Bulk loader crashes during reduce phase

Hi,
No error like Request size offset 18905107590 is bigger than maximum offset 4294967295 github.com/dgraph-io/badger/v2.(*valueLog).validateWrites with the PR(batch write),

However,
we got a new error like this topic : About bulk load failed with 10000-thread limit - #5 by mrjn

runtime: program exceeds 10000-thread limit

@omar
Hi , did batch the list before writing may cause go max thread limit for write too many times?

@jgoodall The following link contains dgraph master built with jemalloc (to improve memory usage). The binary needs jemalloc installed and the README.md file in the following link contains the instructions.
https://drive.google.com/drive/folders/1mZkteCjB7S-yBpjfj-TRbSTaL71UWRb0?usp=sharing

If you prefer to use docker image, you can use

docker pull jarifibrahim/dgraph:reduce-jemalloc

This docker image has jemalloc with latest dgraph binary.

@BlankRain No, that’s not expected. Does this error runtime: program exceeds 10000-thread limit show up on previous releases too? or does it show up only on the latest one?
The number of threads would also depend on how many shards you have configured. I suggest you try running the binary I’ve shared and see if that helps.

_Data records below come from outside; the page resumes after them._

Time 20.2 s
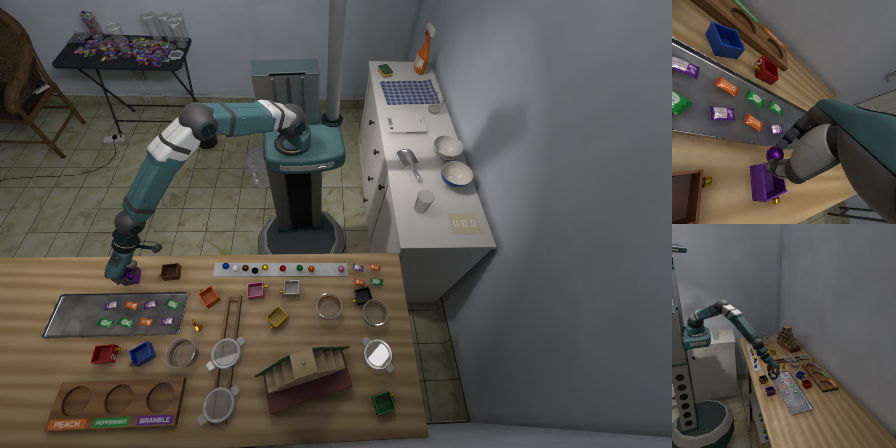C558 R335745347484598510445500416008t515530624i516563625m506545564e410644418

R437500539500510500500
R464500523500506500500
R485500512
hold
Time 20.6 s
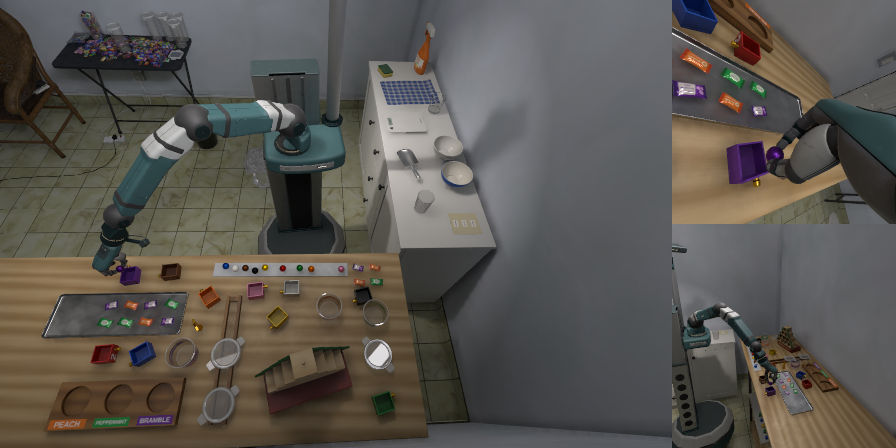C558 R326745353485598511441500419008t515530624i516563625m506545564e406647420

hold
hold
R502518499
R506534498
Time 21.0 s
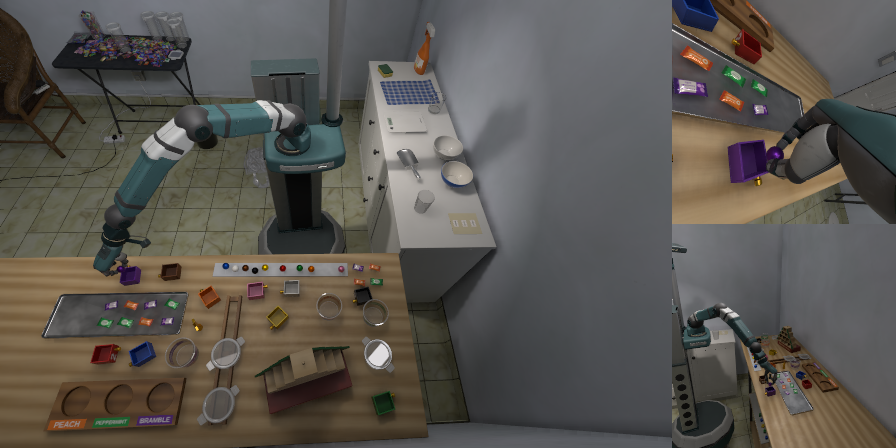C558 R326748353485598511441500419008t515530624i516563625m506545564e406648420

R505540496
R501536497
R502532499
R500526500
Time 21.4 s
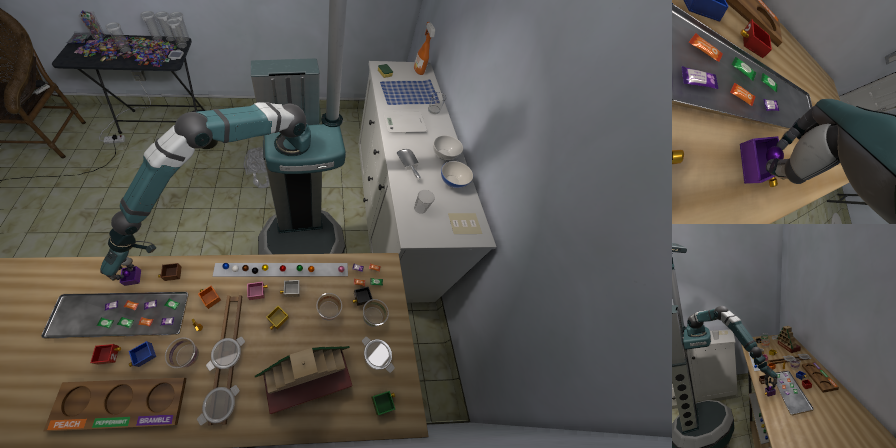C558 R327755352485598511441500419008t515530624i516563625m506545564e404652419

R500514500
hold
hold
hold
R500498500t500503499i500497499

Thank you ,I add a param for setting the go max thread numbers. then reload data with a bigger number, it works.

@ibrahim – using the build with jemalloc appears to solve the out of memory issue!

If this patch included the PR that @omar described previously (Bulk loader crashes during reduce phase - #18 by omar) then I think the original panic caused by badger and the out of memory issue are both fixed, but that is assuming the PR was part of the patch @ibrahim posted (Bulk loader crashes during reduce phase - #25 by ibrahim).

@jgoodall The PR
https://github.com/dgraph-io/dgraph/pull/6312

will be part of next dgraph patch release. The patch release will fix the crash but it might not have significant memory improvments.

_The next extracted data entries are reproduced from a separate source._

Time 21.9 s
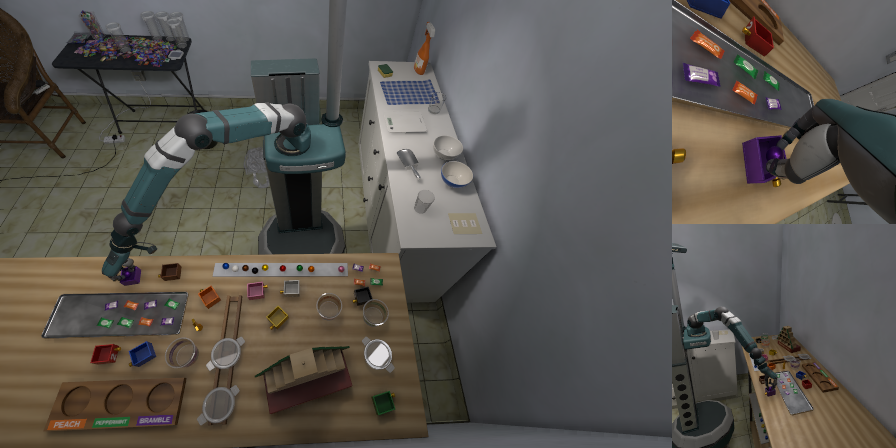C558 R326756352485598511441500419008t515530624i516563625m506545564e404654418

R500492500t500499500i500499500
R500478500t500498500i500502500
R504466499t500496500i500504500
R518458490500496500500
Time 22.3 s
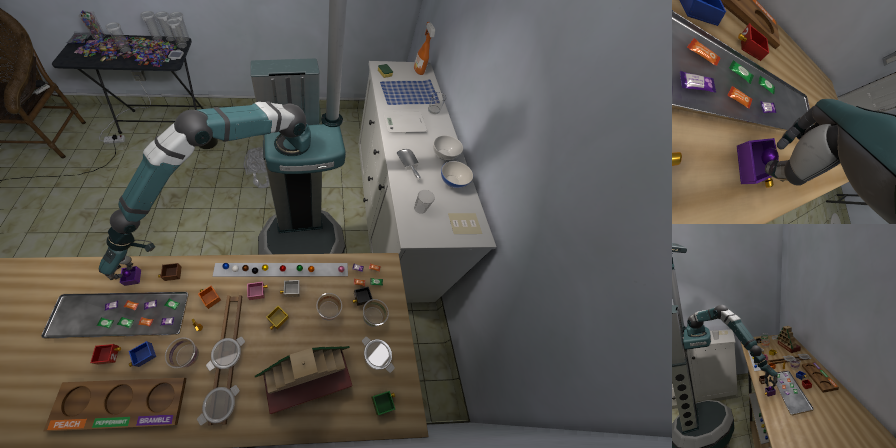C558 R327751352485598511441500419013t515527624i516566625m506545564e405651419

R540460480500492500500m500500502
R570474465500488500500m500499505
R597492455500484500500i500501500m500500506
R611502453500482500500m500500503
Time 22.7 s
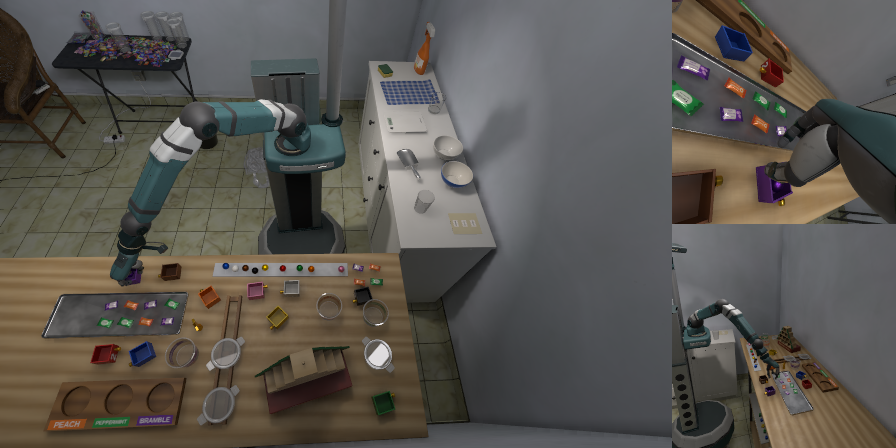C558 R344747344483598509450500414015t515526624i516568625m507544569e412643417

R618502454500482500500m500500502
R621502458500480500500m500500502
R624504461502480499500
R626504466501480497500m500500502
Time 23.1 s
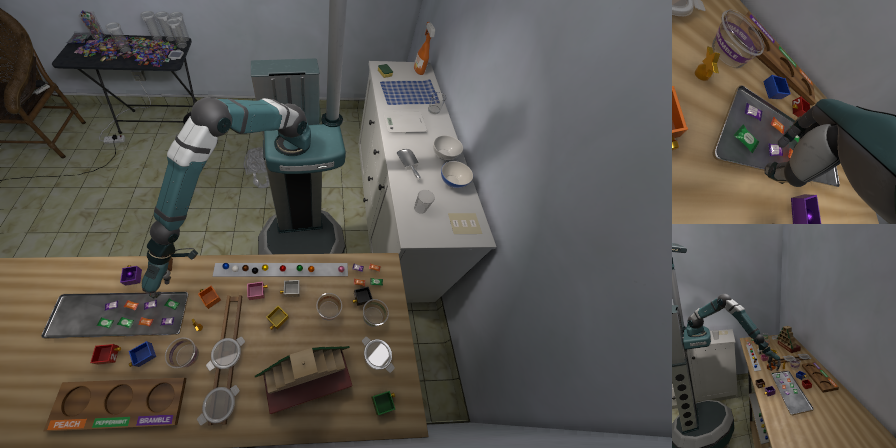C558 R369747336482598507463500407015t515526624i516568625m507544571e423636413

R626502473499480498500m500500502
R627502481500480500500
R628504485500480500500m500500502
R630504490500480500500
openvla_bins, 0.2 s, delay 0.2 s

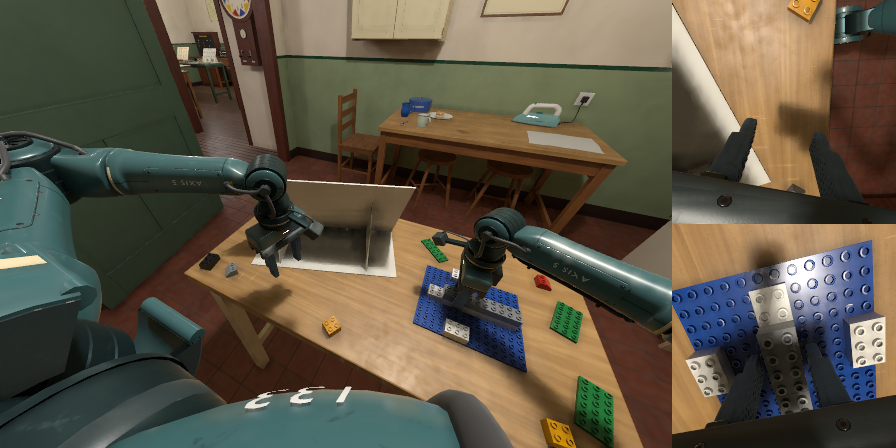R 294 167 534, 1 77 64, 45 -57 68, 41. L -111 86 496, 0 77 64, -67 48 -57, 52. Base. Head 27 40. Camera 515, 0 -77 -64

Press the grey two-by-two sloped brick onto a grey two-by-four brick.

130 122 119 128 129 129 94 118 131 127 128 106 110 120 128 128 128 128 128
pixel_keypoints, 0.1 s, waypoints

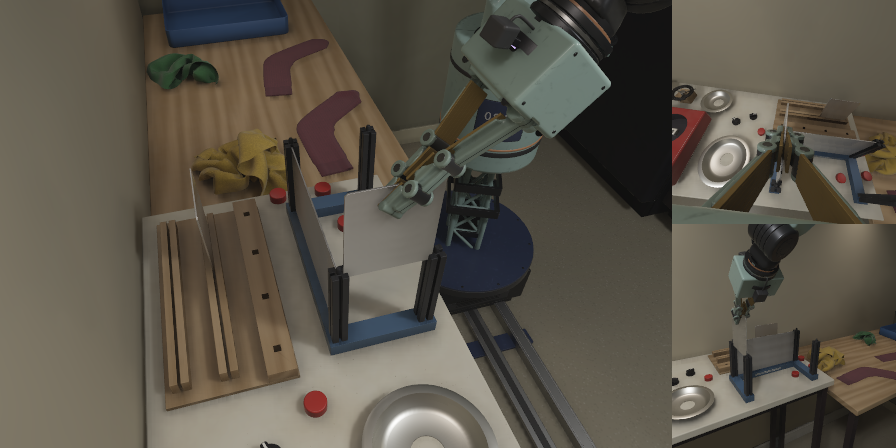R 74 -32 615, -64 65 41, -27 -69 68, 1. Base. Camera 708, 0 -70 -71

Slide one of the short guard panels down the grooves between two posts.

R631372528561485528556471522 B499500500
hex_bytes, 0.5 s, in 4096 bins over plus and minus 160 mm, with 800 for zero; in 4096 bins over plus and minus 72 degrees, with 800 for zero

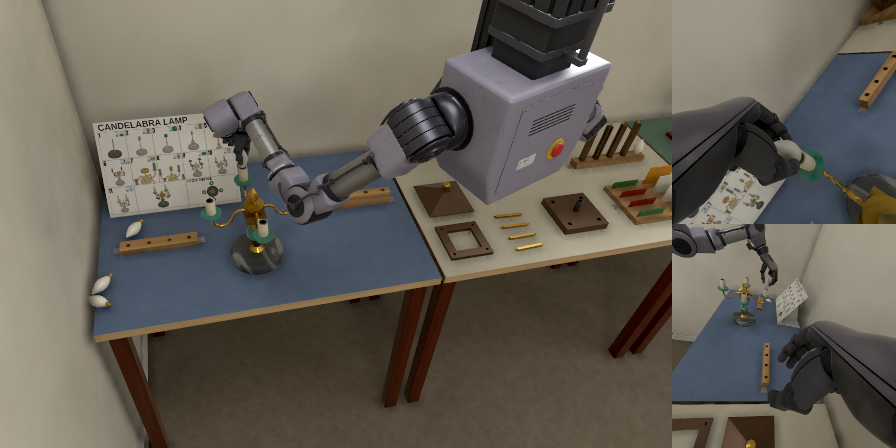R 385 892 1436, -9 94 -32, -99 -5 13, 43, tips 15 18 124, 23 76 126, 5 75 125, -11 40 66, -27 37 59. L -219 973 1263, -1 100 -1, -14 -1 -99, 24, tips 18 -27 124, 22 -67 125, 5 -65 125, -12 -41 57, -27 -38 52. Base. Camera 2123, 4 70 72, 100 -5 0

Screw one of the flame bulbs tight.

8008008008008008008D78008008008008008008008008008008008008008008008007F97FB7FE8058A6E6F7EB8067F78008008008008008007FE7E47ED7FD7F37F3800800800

As for the jemalloc changes, they will be part of dgraph v20.11 release in november. v20.11 will fix the crash and also improve the memory usage.

That is great - looking forward to the next minor release!

2 Likes

@ibrahim I tested with jemalloc feature . It works well. The memory cost is stable.

2 Likes

Awesome! Thanks for testing it @BlankRain :tada:

Is this still planned for the upcoming v20.11 release?